Livestock insurance – a chance to outsmart drought?
Last week, we shared the news that cattle herders in Kenya had received their first payments as part of an innovative livestock insurance scheme, partly set up by our partners the International Livestock Research Institute (ILRI). Now, we share a farm-level view of the scheme, courtesy of Neil Palmer (republished from the CIAT blog).
What hits you when you get out of the truck at Ginda Village, in Northern Kenya, is the smell.
Farmer Haro Sora’s land is littered with the carcasses of cattle and donkeys that have keeled over following an intense, prolonged drought. A skull here; half a ribcage there. In some places there are whole animals slumped on the roadside. Some have died in the last few days, and the wind does little to clear the air.
Ginda, in Marsabit District, has been affected by the now infamous Horn of Africa drought, which triggered a food crisis affecting around 13 million people in Kenya, Somalia, and Ethiopia. After more than a year, the rains finally returned to Ginda a fortnight ago.
The fact that the food crisis in the Horn was the result of a livestock crisis has been well documented. A major pastoralist zone, when vegetation for grazing began to dry-up and livestock started to die, the knock-on effects on farmer livelihoods became strikingly clear.
Now, whatever your gut reaction to the principle of a financial institution selling insurance to already cash-strapped smallholder farmers to protect them against the risk of drought, there are 650 livestock keepers in Marsabit this year who are delighted to be receiving their first payouts.
The Index-based Livestock Insurance (IBLI) scheme, run by CIAT’s sister-center the Nairobi-based International Livestock Research Institute (ILRI), and a number of partners including the UK Department for International Development (DFID), is an example of a market-based, climate-smart innovation that could gain much wider currency in Africa and beyond.
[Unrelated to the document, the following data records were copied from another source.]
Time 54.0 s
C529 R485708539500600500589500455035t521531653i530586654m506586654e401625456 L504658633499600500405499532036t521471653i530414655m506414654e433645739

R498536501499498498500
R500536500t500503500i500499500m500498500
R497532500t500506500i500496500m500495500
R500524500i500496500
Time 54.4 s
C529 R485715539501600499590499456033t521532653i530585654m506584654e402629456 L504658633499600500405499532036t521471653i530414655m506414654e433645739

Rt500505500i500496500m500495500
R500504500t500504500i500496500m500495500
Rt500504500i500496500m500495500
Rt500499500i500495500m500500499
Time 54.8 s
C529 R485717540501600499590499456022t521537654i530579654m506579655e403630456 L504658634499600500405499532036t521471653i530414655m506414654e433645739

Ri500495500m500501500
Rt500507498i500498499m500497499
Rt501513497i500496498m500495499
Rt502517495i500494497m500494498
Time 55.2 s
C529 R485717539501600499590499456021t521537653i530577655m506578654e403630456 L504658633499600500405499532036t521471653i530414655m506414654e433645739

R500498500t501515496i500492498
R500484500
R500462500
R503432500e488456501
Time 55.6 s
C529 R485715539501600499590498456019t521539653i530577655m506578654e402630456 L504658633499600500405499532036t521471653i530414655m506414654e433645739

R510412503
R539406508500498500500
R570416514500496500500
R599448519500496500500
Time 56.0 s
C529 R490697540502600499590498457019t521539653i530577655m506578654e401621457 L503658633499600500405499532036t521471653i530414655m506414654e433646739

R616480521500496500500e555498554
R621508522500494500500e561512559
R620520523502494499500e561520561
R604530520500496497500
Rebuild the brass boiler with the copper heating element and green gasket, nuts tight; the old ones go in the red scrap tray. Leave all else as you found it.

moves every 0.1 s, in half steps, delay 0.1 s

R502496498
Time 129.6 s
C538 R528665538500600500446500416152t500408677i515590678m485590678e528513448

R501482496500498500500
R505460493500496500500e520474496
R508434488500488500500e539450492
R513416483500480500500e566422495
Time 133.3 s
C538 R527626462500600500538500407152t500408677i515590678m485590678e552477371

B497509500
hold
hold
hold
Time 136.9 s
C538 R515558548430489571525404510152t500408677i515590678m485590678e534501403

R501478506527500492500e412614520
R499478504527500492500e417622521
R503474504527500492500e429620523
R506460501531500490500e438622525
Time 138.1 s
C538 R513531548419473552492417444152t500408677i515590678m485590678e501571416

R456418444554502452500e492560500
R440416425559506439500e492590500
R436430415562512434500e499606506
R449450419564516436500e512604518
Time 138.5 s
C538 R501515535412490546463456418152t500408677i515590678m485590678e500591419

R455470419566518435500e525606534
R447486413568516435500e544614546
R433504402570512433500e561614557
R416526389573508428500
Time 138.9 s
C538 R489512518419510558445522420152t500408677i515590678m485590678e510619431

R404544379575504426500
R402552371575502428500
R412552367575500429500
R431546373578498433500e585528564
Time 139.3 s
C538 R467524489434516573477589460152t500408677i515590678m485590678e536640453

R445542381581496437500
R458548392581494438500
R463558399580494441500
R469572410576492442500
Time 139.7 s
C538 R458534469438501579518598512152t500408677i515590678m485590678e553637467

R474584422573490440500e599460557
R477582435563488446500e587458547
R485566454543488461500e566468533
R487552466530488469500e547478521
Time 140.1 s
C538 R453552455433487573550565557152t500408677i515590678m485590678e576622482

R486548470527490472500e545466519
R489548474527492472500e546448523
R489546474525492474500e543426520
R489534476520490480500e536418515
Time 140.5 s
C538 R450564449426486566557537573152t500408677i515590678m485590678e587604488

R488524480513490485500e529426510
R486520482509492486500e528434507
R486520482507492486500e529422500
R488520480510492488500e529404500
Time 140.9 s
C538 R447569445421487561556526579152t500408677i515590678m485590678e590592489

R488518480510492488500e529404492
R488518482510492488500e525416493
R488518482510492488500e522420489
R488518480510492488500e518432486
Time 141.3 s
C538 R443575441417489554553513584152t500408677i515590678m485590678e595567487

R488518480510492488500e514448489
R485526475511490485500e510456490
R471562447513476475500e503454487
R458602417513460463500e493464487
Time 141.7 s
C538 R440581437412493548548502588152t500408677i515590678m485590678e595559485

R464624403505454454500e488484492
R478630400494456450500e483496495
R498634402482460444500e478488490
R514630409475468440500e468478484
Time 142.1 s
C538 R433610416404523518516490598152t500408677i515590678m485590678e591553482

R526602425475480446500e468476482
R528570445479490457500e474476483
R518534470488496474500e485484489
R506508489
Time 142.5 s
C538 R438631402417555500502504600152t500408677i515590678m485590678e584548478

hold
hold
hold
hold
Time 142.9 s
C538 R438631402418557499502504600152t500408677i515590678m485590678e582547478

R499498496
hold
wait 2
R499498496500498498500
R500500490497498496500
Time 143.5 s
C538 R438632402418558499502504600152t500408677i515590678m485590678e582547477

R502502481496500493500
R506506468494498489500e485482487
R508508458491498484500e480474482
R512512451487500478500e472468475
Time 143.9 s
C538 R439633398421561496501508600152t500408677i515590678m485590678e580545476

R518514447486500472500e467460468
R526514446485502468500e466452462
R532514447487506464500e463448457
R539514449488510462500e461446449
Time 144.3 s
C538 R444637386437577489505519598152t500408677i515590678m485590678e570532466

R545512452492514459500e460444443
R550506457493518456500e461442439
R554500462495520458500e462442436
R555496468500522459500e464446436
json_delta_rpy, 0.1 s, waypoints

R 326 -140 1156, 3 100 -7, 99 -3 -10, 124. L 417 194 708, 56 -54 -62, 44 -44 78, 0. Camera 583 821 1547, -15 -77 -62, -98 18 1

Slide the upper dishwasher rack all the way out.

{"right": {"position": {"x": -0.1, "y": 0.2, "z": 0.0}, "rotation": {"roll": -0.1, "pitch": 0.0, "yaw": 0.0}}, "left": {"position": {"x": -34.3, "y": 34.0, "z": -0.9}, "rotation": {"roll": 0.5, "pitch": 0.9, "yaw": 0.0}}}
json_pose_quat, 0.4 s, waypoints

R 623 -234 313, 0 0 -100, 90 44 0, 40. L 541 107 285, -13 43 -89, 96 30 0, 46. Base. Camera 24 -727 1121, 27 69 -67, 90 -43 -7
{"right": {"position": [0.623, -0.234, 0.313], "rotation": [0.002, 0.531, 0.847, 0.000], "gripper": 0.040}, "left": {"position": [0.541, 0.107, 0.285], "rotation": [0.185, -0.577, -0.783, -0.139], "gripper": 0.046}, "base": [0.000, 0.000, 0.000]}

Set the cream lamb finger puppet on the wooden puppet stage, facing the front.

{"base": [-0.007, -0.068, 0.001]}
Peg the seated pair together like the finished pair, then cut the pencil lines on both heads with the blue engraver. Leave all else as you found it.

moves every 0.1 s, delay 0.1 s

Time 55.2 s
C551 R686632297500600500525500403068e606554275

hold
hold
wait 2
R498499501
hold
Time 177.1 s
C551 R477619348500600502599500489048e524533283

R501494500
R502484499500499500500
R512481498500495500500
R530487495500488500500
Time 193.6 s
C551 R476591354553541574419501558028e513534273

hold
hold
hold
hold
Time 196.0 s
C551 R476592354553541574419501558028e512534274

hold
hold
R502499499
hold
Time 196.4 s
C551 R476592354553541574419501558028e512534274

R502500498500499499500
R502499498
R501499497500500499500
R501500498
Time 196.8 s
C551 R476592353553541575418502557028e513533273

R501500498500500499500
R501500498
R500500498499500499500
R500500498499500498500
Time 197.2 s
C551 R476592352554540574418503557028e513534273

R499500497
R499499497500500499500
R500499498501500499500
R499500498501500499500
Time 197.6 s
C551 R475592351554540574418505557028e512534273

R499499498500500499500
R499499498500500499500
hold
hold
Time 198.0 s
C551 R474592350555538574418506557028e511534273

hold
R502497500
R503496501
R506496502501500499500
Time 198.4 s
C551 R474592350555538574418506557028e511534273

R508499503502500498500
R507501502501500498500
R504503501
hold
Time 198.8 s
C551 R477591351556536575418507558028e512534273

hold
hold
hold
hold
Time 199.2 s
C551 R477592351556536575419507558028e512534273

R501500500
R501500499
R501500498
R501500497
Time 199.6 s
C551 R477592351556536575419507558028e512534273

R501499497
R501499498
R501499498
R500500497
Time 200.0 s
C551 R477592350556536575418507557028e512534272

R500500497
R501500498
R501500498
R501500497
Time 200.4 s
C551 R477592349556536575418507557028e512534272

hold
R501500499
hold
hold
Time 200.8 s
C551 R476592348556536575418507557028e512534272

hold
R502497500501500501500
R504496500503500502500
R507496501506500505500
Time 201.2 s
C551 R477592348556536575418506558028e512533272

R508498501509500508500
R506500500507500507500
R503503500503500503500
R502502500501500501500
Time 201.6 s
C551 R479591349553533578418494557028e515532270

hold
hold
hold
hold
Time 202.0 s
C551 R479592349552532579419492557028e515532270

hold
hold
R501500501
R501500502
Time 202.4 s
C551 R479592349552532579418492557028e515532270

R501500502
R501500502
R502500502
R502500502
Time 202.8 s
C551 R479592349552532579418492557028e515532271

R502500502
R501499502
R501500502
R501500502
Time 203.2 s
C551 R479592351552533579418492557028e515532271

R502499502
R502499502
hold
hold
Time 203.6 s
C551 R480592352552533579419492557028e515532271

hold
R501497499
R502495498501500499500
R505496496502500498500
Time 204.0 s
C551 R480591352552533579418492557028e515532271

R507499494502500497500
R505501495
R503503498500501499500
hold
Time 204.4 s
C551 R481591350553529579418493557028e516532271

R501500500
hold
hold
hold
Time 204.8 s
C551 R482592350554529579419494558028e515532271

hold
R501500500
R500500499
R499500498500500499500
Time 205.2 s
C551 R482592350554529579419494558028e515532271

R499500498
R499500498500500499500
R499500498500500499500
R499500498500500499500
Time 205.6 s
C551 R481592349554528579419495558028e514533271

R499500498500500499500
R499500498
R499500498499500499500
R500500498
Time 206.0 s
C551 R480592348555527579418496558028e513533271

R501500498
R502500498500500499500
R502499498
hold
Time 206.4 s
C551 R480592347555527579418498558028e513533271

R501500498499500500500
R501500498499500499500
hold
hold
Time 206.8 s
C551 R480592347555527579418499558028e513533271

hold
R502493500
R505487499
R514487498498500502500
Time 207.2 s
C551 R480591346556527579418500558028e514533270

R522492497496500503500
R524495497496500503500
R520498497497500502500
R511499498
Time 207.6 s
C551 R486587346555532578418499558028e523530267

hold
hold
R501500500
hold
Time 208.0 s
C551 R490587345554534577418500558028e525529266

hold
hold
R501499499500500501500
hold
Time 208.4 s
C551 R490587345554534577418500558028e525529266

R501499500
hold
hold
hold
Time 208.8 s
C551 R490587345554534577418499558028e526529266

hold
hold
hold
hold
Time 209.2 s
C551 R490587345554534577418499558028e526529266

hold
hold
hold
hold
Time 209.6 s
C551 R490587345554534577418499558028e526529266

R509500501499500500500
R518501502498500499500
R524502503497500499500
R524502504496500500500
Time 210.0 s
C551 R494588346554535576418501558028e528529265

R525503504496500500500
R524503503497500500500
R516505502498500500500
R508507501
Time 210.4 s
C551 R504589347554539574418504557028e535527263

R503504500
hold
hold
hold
It’s now at the end of its second year.
What triggers a payout is not how many livestock die, but whether satellite images confirm that forage availability in the region’s rangelands has dropped below a certain level. When this happens, farmers who took out insurance get paid. Using satellites to track forage cover gets around all kinds of problems, such as claims being made for animals that have died of disease or neglect, rather than drought.
At a meeting in nearby Dirib Gombo Village, last Friday, where some of the farmers received their payouts, others were still to be convinced. Inevitably some were frustrated that they had taken out insurance in the year the scheme was launched, and despite losing animals, had received no payout because the forage threshold was never breached. They decided not to renew their policies – and then the drought hit.
Back in Ginda Village, the cruel irony is that even if Haro Sora had taken out livestock insurance, he probably wouldn’t have received a payout for many of the dead animals we saw scattered around us.
Already weakened by months of near-starvation, the animals were unable to endure the colder weather that followed the long-awaited return of the rains. They died from hypothermia, with green shoots springing up around them.